Die Betrugszentren in Laos und Kambodscha wiederum gerieten gar nicht erst ins Scheinwerferlicht. Beide Staaten gelten unter Sicherheitsexperten längst als Vasallenstaaten Chinas. In Kambodscha wurden die chinesischen Glücksspielsyndikate von den Eliten schon 2015 mit offenen Armen empfangen. Das Geschäft mit dem Betrug hat sich im Königreich zu einem beispiellos profitablen Wirtschaftssektor entwickelt. «Offizielle Schätzungen reichen von 12,5 bis 19 Milliarden US-Dollar pro Jahr, was bis zu sechzig Prozent des Bruttoinlandprodukts entspricht und die Bekleidungs- und Textilindustrie als den grössten formellen Sektor des Landes deutlich übertrifft», schreibt Sims. Er befürchtet, dass das Multimilliarden-Dollar-Geschäft der Cybercrime-Industrie in Südostasien als systemrelevante Branche schon bald «too big to fail» sein könnte.

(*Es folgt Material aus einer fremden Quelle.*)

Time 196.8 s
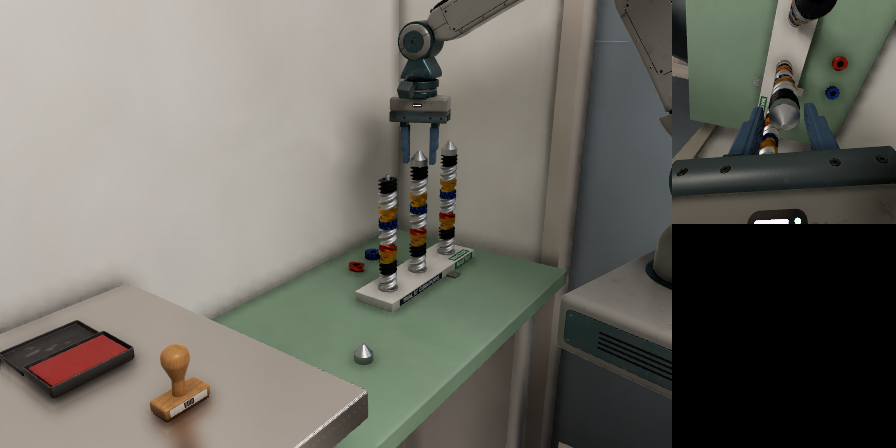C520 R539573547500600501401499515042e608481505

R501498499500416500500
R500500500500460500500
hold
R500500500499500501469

Welche tatsächliche Rolle das offizielle China in der Betrugsökonomie spielt, ist unklar. Sims sagt: Einerseits bestünden klare Verbindungen zwischen einigen organisierten Kriminellen und den oberen Rängen der Kommunistischen Partei Chinas. Andererseits sehe China die Bedrohungen, die von dieser Branche in Kambodscha ausgehe, und reagiere entsprechend.
Ausbau des Apparats
China nutzt das Vorgehen gegen die Betrugssyndikate aber auch, um seinen sicherheitspolitischen Einfluss in Südostasien auszubauen. Sowohl Tower als auch Sims sind überzeugt, dass die Volksrepublik die Länder drängt, sich unter dem Vorwand der Bekämpfung der Kriminalität seinem Sicherheitsmodell «Global Security Initiative» (GSI) zu unterwerfen. Mit anderen Worten: China etabliert Filialen seiner Sicherheitsbehörden in Myanmar, Laos und Kambodscha wie auch in Thailand und schafft damit einen Apparat, der letztlich gegen Chinakritikerinnen und Dissidenten vorgeht. Gegenüber Thailand hat China dabei ein besonderes Druckmittel in der Hand: den Tourismus. China ist mit Abstand der wichtigste Markt für Thailands Reisebranche. Nach der Entführung von Wang Xing und der folgenden antithailändischen Propaganda in chinesischen Medien brach die Zahl chinesischer Thailandtourist:innen ein.
Auf Druck Chinas geht Thailand mit einer verstärkten militärischen Kontrolle der Grenze zu Myanmar gegen den Menschenhandel krimineller Organisationen vor. Mehr als 7000 Zwangsarbeiter:innen aus China, Indonesien und Indien kamen nach ihrer Entlassung aus Betrugszentren in Myanmar bis zur Überstellung in ihre Heimatländer in Lagern in Thailand unter. Das Schicksal befreiter chinesischer Zwangsarbeiter:innen ist unklar. Der staatliche Sender CGTN zeigte im Februar, wie Rückkehrer von der Polizei in Handschellen als «Verdächtige» aus dem Flugzeug geführt wurden. Uno-Menschenrechtskommissar Volker Türk warnt: «Sie sind keine Kriminellen. Sie sind Opfer.»
Der 22-jährige Wang Xing hatte Glück im Unglück: Schon nach drei Tagen kam er auf Druck von Peking wieder frei, nachdem seine Freundin, eine prominente chinesische Schauspielerin, mit dem Hashtag «Wo ist Wang Xing» in den sozialen Netzwerken mobilisiert hatte. So blieben Wang Xing Gewalt, Erniedrigung und Folter in den Betrugszentren erspart.